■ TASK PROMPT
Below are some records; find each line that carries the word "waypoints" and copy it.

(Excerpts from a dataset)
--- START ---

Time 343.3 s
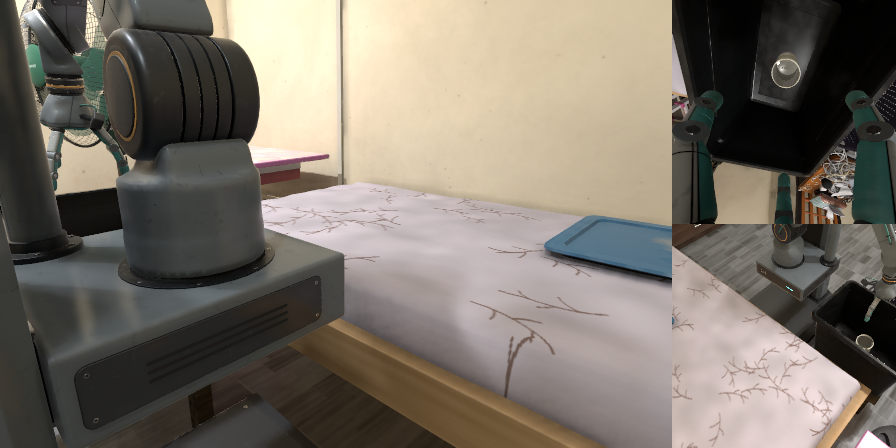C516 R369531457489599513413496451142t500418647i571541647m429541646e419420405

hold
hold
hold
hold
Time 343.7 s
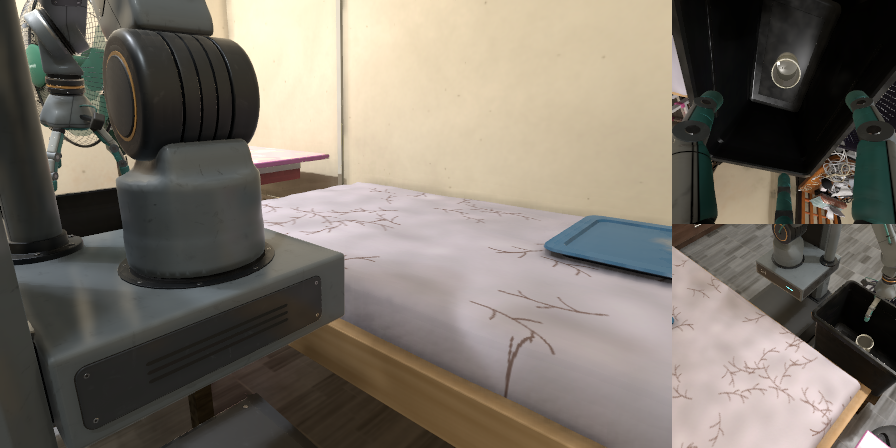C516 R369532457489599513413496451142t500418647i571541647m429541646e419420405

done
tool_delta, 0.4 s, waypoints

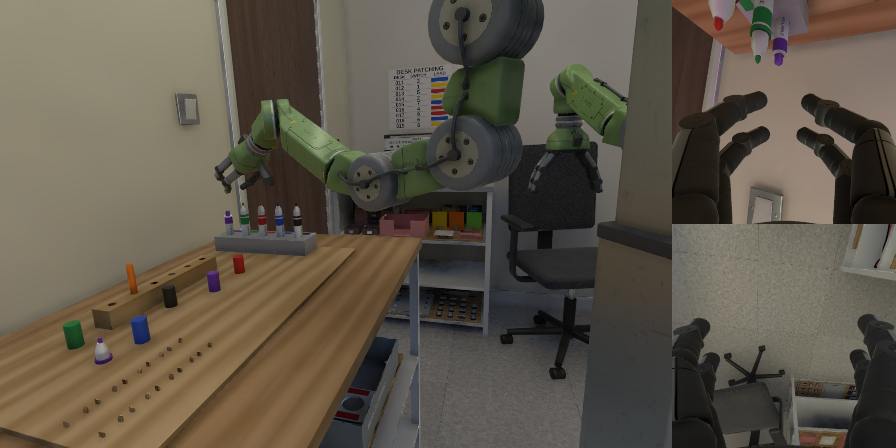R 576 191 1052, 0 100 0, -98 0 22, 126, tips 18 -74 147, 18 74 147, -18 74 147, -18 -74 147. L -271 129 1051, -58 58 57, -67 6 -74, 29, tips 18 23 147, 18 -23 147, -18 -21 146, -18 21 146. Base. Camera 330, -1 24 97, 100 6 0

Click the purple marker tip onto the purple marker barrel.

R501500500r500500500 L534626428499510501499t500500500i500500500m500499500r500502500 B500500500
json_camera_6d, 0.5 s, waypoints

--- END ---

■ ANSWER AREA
tool_delta, 0.4 s, waypoints
json_camera_6d, 0.5 s, waypoints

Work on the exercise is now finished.